I would try registering unhandled error handlers in your JS: https://developer.mozilla.org/en-US/docs/Web/API/Window/unhandledrejection_event and https://developer.mozilla.org/en-US/docs/Web/API/Window/error_event - and using those to show a message to the user that the tab has crashed so they can reload it. You should also log the error to your server by POSTing it to some endpoint that will record it. Having this is generally good practice since bugs in your application could produce unhandled errors with no UI feedback (even if this particular case isn't a bug in your application).

You could potentially auto-reload the tab as a short-term fix here, but I don't advise doing that unless absolutely necessary - it would make troubleshooting some types of problem harder and might also mean users stop reporting certain types of bugs. Also if you decide to do auto-reload, note that the 'error' event can fire for things other than script errors, so you'll need to make sure you're not auto-reloading when (for example) an image fails to load from your CDN.

carlbm commented 2 years ago

What's the best way to get in touch? I can give you the URL of the website? Or I can send you the project

kg commented 2 years ago

What's the best way to get in touch? I can give you the URL of the website?
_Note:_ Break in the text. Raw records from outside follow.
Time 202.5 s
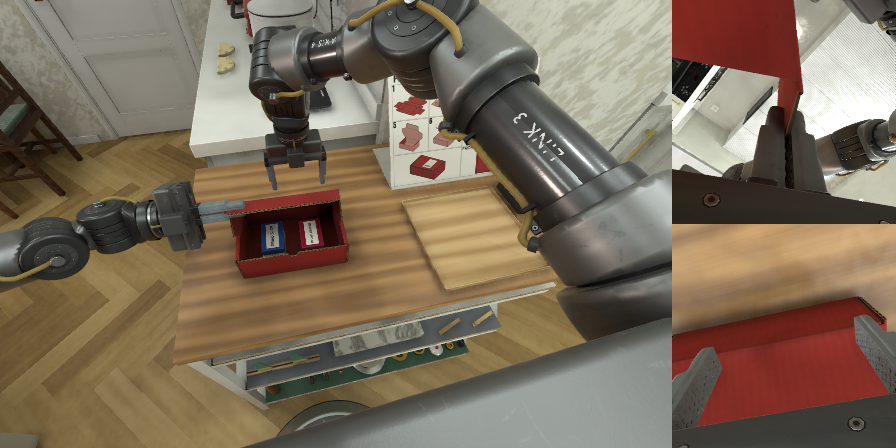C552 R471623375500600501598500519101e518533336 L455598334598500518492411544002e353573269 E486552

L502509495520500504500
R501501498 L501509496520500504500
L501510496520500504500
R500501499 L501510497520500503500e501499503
Or I can send you the project

If you don't want every person who views this bug to have the link, you can email it to me at kagadd@microsoft.com and I will forward it to the dotnet contributors who work on wasm/blazor.

carlbm commented 2 years ago

I've removed the following packages and the issue seems to have gone:

<PackageReference Include="Grpc.Net.Client.Web" Version="2.41.0" />
<PackageReference Include="Grpc.Net.Client" Version="2.41.0" />
<PackageReference Include="protobuf-net.NodaTime" Version="3.0.101" />

I'm busy making the application work, but based on the above I should be able to put together a minimal sample at some point soon

I'll add @JamesNK too in case he has any insight or knows about any issues with blazor wasm

Thanks for your help so far @kg

kg commented 2 years ago

Glad to hear you found a workaround! Based on the involvement of Grpc.Net.Client, it's possible it could be touching a bug in our websocket stack, so it would still be worthwhile to have a minimal sample so we can try to identify whether it's a bug in the runtime.
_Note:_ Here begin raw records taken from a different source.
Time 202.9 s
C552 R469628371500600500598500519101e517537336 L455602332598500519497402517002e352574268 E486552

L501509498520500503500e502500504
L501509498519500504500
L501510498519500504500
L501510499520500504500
JamesNK commented 2 years ago

I’ve never heard of this bug before.

FYI Grpc.Net.Client doesn’t use websockets. Network calls use HttpClient (which uses fetch internally).

ldsenow commented 2 years ago

I have this issue as well. I am using grpc and when i make calls to server side , blazor occasionally crashes.

JamesNK commented 2 years ago

Issue on grpc-dotnet: https://github.com/grpc/grpc-dotnet/issues/1526

It seems like this problem is in wasm. The only situation that is impacted is .NET 6 + wasm + gRPC. I don't think the gRPC library is the problem because it works fine on .NET 5, or on .NET 6 in a regular .NET app.

kg commented 2 years ago

That helps a lot, we can ideally examine what changed specifically between 5 and 6 in the wasm stack to identify what could be happening here.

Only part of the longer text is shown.